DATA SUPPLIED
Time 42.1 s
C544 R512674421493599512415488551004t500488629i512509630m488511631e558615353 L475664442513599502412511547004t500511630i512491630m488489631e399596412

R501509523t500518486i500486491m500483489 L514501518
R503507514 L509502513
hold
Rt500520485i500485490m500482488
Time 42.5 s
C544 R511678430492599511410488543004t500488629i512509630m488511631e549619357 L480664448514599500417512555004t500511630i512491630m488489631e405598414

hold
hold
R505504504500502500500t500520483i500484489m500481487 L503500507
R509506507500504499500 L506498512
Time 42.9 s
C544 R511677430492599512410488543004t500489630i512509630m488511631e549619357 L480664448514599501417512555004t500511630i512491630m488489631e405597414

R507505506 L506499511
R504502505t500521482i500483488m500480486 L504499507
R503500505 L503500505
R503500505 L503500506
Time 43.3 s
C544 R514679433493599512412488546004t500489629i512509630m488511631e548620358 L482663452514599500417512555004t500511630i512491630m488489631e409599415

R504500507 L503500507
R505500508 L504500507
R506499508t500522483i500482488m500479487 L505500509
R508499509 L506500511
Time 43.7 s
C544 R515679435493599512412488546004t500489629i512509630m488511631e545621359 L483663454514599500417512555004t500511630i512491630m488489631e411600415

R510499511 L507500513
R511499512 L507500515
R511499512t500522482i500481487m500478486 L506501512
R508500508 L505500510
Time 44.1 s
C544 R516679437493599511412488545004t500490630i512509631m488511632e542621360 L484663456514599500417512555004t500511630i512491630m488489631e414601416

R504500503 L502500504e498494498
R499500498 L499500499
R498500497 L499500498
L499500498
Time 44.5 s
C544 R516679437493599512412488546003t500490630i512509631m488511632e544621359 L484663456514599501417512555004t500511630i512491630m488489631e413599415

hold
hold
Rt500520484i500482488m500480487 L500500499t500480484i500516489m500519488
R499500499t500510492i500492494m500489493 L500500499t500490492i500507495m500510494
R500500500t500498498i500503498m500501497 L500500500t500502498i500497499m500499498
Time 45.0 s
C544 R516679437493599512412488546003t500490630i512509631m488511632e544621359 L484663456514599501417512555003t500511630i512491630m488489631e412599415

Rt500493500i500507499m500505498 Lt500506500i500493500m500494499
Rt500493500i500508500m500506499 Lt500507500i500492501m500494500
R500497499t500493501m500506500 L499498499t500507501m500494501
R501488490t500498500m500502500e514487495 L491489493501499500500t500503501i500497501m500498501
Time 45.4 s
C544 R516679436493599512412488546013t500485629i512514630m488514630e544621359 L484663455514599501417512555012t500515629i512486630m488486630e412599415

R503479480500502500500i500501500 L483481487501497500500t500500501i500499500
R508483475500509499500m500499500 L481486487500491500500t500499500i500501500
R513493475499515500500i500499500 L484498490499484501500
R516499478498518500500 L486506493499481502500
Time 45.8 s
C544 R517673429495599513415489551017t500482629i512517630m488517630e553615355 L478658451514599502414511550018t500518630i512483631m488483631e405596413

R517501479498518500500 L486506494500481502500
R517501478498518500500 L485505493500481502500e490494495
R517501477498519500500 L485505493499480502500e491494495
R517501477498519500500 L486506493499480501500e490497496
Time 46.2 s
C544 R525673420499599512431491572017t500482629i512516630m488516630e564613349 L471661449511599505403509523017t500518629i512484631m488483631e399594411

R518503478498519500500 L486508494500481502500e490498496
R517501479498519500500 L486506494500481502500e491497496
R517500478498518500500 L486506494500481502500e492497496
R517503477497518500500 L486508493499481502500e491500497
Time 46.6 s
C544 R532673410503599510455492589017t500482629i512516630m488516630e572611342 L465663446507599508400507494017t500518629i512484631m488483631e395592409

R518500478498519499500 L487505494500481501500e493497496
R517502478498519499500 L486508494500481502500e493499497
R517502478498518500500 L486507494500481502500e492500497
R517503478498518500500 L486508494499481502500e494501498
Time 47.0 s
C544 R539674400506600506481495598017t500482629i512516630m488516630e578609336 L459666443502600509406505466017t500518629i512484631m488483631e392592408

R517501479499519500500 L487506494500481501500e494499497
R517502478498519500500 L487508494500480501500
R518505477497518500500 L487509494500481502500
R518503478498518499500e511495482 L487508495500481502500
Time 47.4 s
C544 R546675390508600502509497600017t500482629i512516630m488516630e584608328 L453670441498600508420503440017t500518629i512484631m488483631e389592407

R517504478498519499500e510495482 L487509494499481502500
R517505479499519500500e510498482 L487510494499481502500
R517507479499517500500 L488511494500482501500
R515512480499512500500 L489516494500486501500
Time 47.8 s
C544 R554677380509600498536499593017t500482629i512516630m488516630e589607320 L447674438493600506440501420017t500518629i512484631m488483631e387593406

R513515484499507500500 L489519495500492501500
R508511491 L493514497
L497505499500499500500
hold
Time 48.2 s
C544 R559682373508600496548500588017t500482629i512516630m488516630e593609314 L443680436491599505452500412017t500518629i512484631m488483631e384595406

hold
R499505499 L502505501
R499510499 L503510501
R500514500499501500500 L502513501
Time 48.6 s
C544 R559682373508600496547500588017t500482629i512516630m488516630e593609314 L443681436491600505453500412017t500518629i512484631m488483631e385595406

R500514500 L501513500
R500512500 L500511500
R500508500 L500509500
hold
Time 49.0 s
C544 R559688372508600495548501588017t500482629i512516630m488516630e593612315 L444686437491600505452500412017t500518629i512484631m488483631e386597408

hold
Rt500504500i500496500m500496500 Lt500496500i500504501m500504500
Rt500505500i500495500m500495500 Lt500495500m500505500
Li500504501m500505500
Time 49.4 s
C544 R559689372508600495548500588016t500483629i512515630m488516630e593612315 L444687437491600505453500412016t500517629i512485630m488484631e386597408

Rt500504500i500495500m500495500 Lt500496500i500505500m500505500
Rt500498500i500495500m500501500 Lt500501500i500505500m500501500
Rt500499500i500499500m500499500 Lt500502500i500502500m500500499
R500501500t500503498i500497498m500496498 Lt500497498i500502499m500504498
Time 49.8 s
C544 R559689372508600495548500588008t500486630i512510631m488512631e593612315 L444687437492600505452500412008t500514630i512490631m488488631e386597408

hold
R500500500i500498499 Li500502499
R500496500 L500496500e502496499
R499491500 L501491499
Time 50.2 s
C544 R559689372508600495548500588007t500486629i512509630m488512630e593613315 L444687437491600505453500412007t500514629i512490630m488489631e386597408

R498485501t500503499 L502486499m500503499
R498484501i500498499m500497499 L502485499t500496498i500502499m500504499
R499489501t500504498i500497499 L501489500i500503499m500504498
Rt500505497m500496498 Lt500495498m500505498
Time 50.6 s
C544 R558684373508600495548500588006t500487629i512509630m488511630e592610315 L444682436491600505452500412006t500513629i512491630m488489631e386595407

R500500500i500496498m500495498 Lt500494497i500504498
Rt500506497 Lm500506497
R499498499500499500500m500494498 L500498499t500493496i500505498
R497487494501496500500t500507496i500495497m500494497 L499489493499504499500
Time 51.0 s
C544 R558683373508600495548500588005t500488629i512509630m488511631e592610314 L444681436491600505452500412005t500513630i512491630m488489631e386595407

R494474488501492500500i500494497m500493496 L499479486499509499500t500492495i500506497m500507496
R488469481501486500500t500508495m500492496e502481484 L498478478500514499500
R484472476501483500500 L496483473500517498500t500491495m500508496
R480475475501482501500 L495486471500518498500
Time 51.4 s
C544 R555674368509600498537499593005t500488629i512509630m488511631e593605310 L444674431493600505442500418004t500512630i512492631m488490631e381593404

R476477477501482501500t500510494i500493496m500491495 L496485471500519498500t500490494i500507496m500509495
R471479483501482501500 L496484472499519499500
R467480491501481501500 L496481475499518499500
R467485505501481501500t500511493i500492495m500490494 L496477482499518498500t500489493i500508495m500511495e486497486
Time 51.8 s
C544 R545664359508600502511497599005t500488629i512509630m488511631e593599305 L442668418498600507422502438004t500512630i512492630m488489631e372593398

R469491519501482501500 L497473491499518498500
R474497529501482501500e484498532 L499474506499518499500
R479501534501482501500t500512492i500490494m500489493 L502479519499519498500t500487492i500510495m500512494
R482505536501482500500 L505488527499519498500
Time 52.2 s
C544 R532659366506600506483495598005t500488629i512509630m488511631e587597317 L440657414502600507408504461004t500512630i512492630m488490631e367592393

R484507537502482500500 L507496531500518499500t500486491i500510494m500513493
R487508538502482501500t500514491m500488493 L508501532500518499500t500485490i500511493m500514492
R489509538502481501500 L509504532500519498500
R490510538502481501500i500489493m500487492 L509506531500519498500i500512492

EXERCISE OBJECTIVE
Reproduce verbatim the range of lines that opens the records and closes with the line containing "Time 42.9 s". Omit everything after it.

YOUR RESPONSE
Time 42.1 s
C544 R512674421493599512415488551004t500488629i512509630m488511631e558615353 L475664442513599502412511547004t500511630i512491630m488489631e399596412

R501509523t500518486i500486491m500483489 L514501518
R503507514 L509502513
hold
Rt500520485i500485490m500482488
Time 42.5 s
C544 R511678430492599511410488543004t500488629i512509630m488511631e549619357 L480664448514599500417512555004t500511630i512491630m488489631e405598414

hold
hold
R505504504500502500500t500520483i500484489m500481487 L503500507
R509506507500504499500 L506498512
Time 42.9 s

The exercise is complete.